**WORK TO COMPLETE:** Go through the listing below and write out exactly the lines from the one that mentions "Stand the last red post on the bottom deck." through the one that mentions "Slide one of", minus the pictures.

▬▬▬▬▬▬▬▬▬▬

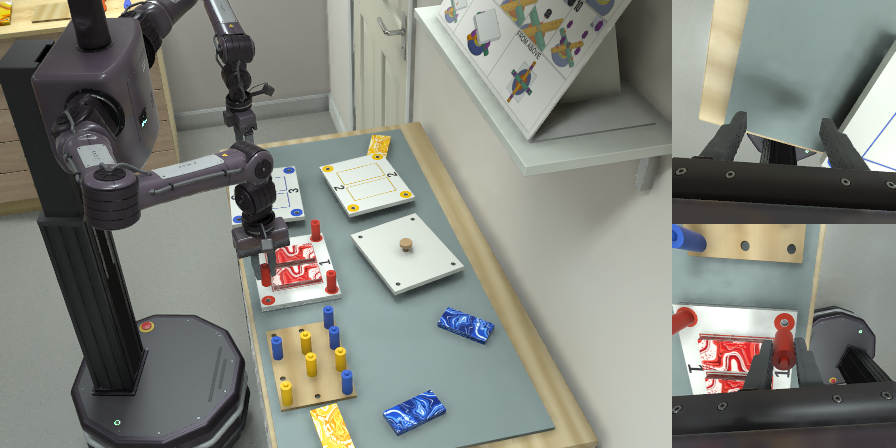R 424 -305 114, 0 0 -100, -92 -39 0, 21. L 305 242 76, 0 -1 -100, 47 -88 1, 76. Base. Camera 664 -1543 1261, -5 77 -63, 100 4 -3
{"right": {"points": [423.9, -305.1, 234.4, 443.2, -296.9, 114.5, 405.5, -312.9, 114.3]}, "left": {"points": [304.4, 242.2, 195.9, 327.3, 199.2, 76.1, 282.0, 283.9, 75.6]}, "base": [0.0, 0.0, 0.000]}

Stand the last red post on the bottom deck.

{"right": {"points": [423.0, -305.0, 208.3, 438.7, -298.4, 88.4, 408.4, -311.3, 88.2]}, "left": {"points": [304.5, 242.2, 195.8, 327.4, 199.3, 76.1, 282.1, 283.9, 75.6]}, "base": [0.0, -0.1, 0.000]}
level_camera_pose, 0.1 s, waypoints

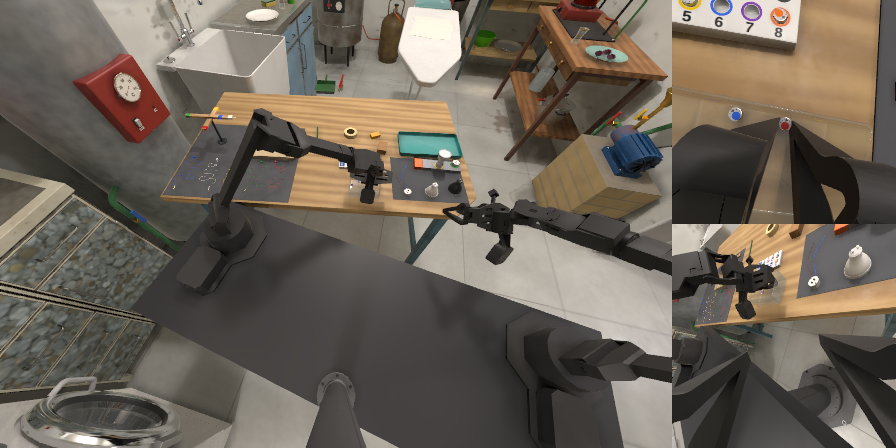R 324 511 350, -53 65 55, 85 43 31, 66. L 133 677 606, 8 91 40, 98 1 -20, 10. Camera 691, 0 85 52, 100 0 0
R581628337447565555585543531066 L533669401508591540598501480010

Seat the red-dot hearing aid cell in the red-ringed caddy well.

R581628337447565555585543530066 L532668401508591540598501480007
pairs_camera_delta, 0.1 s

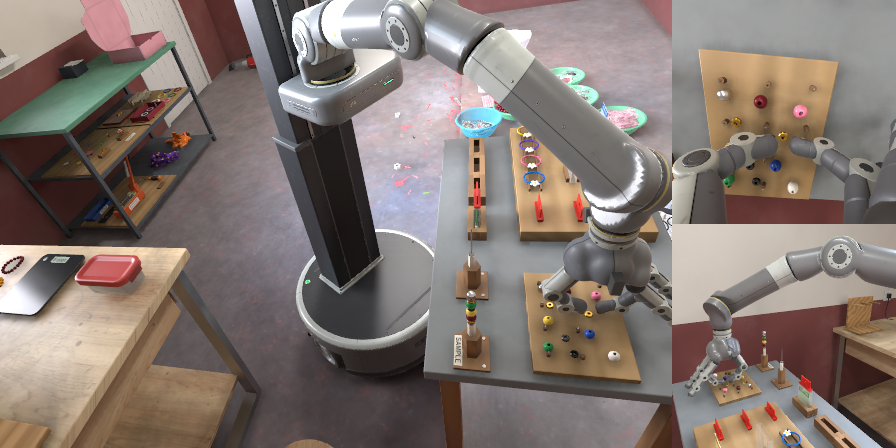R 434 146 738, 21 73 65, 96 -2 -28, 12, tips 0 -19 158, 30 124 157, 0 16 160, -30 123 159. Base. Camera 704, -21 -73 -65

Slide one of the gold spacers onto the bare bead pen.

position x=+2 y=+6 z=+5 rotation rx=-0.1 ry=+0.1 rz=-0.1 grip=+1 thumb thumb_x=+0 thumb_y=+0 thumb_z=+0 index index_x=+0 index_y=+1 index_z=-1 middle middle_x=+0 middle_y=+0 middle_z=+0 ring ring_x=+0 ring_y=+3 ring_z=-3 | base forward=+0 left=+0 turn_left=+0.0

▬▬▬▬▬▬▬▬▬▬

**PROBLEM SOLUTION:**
Stand the last red post on the bottom deck.

{"right": {"points": [423.0, -305.0, 208.3, 438.7, -298.4, 88.4, 408.4, -311.3, 88.2]}, "left": {"points": [304.5, 242.2, 195.8, 327.4, 199.3, 76.1, 282.1, 283.9, 75.6]}, "base": [0.0, -0.1, 0.000]}
level_camera_pose, 0.1 s, waypoints

R 324 511 350, -53 65 55, 85 43 31, 66. L 133 677 606, 8 91 40, 98 1 -20, 10. Camera 691, 0 85 52, 100 0 0
R581628337447565555585543531066 L533669401508591540598501480010

Seat the red-dot hearing aid cell in the red-ringed caddy well.

R581628337447565555585543530066 L532668401508591540598501480007
pairs_camera_delta, 0.1 s

R 434 146 738, 21 73 65, 96 -2 -28, 12, tips 0 -19 158, 30 124 157, 0 16 160, -30 123 159. Base. Camera 704, -21 -73 -65

Slide one of the gold spacers onto the bare bead pen.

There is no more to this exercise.